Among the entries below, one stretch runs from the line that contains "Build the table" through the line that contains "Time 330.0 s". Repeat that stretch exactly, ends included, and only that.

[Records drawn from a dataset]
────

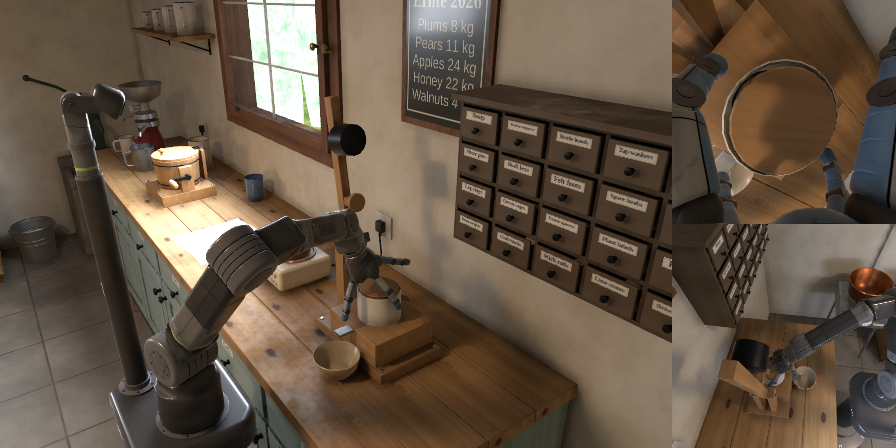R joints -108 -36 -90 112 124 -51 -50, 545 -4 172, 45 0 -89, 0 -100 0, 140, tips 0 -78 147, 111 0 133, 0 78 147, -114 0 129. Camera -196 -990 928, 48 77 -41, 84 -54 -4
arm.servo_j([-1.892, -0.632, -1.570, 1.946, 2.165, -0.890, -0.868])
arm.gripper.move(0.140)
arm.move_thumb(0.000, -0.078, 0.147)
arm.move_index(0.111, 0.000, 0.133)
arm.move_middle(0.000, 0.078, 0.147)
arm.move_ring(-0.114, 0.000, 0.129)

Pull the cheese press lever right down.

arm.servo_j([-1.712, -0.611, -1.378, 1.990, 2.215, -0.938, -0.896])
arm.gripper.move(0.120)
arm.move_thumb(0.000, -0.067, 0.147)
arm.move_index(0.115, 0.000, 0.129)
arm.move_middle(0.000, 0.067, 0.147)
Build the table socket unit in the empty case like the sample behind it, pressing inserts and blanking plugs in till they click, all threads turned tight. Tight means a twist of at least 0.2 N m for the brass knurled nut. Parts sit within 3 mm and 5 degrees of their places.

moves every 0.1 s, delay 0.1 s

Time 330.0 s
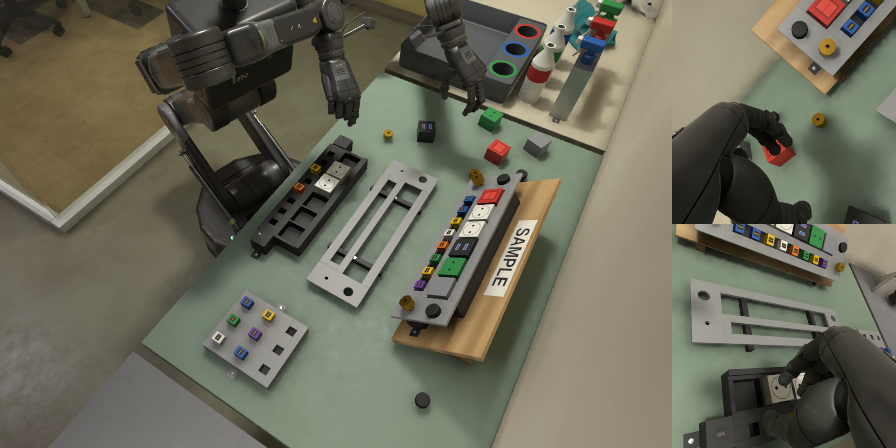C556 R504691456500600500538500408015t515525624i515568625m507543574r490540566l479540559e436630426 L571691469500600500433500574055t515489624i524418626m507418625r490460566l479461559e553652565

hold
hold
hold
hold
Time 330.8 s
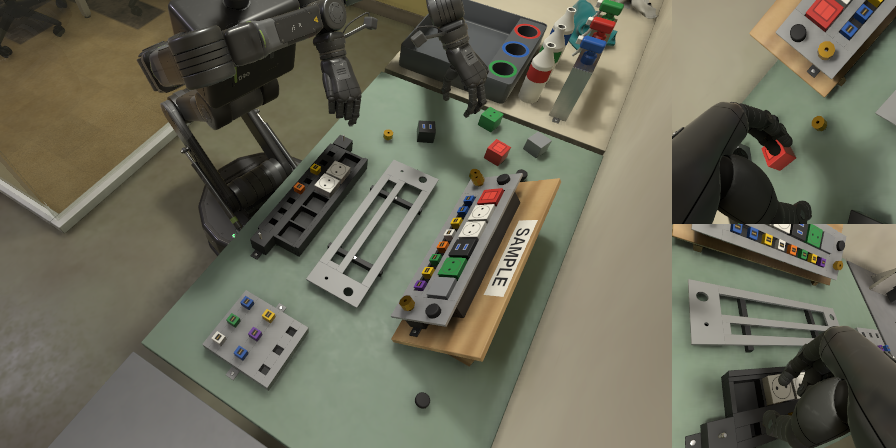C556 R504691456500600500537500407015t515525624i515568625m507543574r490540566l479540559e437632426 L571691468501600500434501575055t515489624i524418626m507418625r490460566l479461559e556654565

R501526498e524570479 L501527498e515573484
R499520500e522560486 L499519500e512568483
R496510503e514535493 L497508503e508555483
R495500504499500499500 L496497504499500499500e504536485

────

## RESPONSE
Build the table socket unit in the empty case like the sample behind it, pressing inserts and blanking plugs in till they click, all threads turned tight. Tight means a twist of at least 0.2 N m for the brass knurled nut. Parts sit within 3 mm and 5 degrees of their places.

moves every 0.1 s, delay 0.1 s

Time 330.0 s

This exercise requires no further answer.